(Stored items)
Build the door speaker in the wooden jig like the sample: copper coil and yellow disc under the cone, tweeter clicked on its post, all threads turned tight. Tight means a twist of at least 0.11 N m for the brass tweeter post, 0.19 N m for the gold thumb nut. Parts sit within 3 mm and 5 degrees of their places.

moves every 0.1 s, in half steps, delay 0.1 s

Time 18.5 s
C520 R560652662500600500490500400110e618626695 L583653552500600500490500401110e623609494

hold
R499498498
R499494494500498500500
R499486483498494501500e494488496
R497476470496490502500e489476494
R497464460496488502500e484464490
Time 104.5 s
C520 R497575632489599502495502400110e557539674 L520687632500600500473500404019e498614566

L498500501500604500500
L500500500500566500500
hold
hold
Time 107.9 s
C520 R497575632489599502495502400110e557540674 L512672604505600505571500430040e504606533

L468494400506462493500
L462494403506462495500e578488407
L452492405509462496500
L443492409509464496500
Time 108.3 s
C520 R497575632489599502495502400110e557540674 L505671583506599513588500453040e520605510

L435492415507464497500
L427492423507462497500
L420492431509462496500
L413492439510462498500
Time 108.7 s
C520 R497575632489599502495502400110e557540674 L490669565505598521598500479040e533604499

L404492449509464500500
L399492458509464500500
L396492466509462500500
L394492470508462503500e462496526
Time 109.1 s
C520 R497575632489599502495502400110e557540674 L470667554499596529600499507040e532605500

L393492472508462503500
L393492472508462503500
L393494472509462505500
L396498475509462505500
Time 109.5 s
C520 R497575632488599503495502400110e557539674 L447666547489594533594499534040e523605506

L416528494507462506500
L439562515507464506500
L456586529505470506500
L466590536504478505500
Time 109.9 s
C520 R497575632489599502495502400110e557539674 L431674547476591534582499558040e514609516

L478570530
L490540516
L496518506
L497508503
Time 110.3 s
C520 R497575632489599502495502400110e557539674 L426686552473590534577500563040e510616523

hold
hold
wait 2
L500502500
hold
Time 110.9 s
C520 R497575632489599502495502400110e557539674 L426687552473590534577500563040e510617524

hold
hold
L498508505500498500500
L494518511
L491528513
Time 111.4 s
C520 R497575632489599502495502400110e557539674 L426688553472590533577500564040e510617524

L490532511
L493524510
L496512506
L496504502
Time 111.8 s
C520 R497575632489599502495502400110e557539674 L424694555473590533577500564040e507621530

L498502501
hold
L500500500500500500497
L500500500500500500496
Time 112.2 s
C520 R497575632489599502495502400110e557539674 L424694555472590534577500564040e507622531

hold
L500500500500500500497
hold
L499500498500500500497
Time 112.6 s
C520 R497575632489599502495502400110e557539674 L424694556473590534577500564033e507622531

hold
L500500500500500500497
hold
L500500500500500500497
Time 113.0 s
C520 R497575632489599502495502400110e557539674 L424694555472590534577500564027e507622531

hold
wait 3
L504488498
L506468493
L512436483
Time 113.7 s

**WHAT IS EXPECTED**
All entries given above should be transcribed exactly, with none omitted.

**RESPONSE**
Build the door speaker in the wooden jig like the sample: copper coil and yellow disc under the cone, tweeter clicked on its post, all threads turned tight. Tight means a twist of at least 0.11 N m for the brass tweeter post, 0.19 N m for the gold thumb nut. Parts sit within 3 mm and 5 degrees of their places.

moves every 0.1 s, in half steps, delay 0.1 s

Time 18.5 s
C520 R560652662500600500490500400110e618626695 L583653552500600500490500401110e623609494

hold
R499498498
R499494494500498500500
R499486483498494501500e494488496
R497476470496490502500e489476494
R497464460496488502500e484464490
Time 104.5 s
C520 R497575632489599502495502400110e557539674 L520687632500600500473500404019e498614566

L498500501500604500500
L500500500500566500500
hold
hold
Time 107.9 s
C520 R497575632489599502495502400110e557540674 L512672604505600505571500430040e504606533

L468494400506462493500
L462494403506462495500e578488407
L452492405509462496500
L443492409509464496500
Time 108.3 s
C520 R497575632489599502495502400110e557540674 L505671583506599513588500453040e520605510

L435492415507464497500
L427492423507462497500
L420492431509462496500
L413492439510462498500
Time 108.7 s
C520 R497575632489599502495502400110e557540674 L490669565505598521598500479040e533604499

L404492449509464500500
L399492458509464500500
L396492466509462500500
L394492470508462503500e462496526
Time 109.1 s
C520 R497575632489599502495502400110e557540674 L470667554499596529600499507040e532605500

L393492472508462503500
L393492472508462503500
L393494472509462505500
L396498475509462505500
Time 109.5 s
C520 R497575632488599503495502400110e557539674 L447666547489594533594499534040e523605506

L416528494507462506500
L439562515507464506500
L456586529505470506500
L466590536504478505500
Time 109.9 s
C520 R497575632489599502495502400110e557539674 L431674547476591534582499558040e514609516

L478570530
L490540516
L496518506
L497508503
Time 110.3 s
C520 R497575632489599502495502400110e557539674 L426686552473590534577500563040e510616523

hold
hold
wait 2
L500502500
hold
Time 110.9 s
C520 R497575632489599502495502400110e557539674 L426687552473590534577500563040e510617524

hold
hold
L498508505500498500500
L494518511
L491528513
Time 111.4 s
C520 R497575632489599502495502400110e557539674 L426688553472590533577500564040e510617524

L490532511
L493524510
L496512506
L496504502
Time 111.8 s
C520 R497575632489599502495502400110e557539674 L424694555473590533577500564040e507621530

L498502501
hold
L500500500500500500497
L500500500500500500496
Time 112.2 s
C520 R497575632489599502495502400110e557539674 L424694555472590534577500564040e507622531

hold
L500500500500500500497
hold
L499500498500500500497
Time 112.6 s
C520 R497575632489599502495502400110e557539674 L424694556473590534577500564033e507622531

hold
L500500500500500500497
hold
L500500500500500500497
Time 113.0 s
C520 R497575632489599502495502400110e557539674 L424694555472590534577500564027e507622531

hold
wait 3
L504488498
L506468493
L512436483
Time 113.7 s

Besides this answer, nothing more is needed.